Trophimus of Arles

Saint Trophimus of Arles

Statue of Trophimus. Chapelle de Saint-Trophime, Buis-les-Baronnies.
Bishop
Died 3rd century
Venerated in Roman Catholic Church; Eastern Orthodox Church
Feast 29 December (Roman Catholic Church); 4 January (Eastern Orthodox Church)
Attributes bishop carrying his eyes; bishop having his eyes put out; bishop standing with lions[1]
Patronage against drought; Arles; children[1]

According to Catholic lore, Saint Trophimus of Arles (also called Trophime) was the first bishop of Arles, in today's southern France.

History

It was an early tradition of the Church[Note 1] that under the co-Emperors Decius and Herennius Etruscus (251 AD), Pope Fabian sent out seven bishops from Rome to Gaul, to preach the Gospel: Gatien to Tours, Trophimus to Arles, Paul to Narbonne, Saturninus to Toulouse, Denis to Paris, Austromoine to Clermont, and Martial to Limoges.
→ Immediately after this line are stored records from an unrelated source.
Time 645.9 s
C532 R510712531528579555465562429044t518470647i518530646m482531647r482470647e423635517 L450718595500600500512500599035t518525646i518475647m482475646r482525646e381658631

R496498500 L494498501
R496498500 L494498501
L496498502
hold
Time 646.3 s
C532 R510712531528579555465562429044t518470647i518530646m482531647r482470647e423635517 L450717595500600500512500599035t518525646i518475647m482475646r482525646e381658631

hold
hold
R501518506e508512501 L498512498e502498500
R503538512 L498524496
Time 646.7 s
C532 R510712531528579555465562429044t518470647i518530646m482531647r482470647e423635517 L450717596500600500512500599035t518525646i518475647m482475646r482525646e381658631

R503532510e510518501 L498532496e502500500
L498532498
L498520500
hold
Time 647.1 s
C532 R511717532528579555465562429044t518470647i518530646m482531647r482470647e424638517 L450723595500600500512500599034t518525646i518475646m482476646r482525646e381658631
Gregory of Tours, apparently quoting from the Acta of St. Saturninus, says in effect that Trophimus arrived in Gaul with the first bishops of Tours, Paris, and other cities after the middle of 3rd century, in the consulate of Decius and Gratus.[2]
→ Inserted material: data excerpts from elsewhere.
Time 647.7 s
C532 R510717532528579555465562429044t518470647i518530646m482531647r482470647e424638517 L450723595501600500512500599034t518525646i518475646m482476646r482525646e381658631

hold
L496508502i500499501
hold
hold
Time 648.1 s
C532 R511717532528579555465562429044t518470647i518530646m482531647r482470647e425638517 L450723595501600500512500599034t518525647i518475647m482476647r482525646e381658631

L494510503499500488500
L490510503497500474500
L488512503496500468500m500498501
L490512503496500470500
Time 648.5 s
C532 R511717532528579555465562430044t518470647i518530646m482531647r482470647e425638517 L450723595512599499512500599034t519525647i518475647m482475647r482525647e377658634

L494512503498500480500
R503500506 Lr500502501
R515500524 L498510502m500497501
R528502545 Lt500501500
From the mid-fifth century[Note 2] local tradition has assimilated Trophimus of Arles with the Trophimus mentioned in the Acts of the Apostles as a companion of Saint Paul. The Martyrium romanum identifies him as the disciple of Paul, but the identification is spurious.[Note 3] Saint Trophîme, as he is in French, does not rate a biography in the Catholic Encyclopedia, but the church at Arles dedicated to him, built from the 12th century onwards over a third-century crypt, is one of the glorious monuments of Romanesque architecture and sculpture in Provence. In its cloister a corner figure in the north gallery, dated about 1180, represents Trophimus.[3]

Notes

  1. In 417 Pope Zosimus wrote letters to the bishops of Gaul, in favour of Patroclus, bishop of Arles. In one he mentions that the Holy See had sent Trophimus into Gaul, where he was the source of "true faith", which implicitly contrasts Trophimus with the Arianism current among the Goths in control of Arles at the time Zosimus was writing.
  2. The earliest conflation noted by Sabine Baring-Gould, The Lives of the Saints, sub 29 December, was in 450, when the official deputation from Arles reported to Pope Leo the Great that Trophimus had been sent out by Saint Peter.
  3. Compare Saint Denis of Paris, identified with St Denis the Areopagite.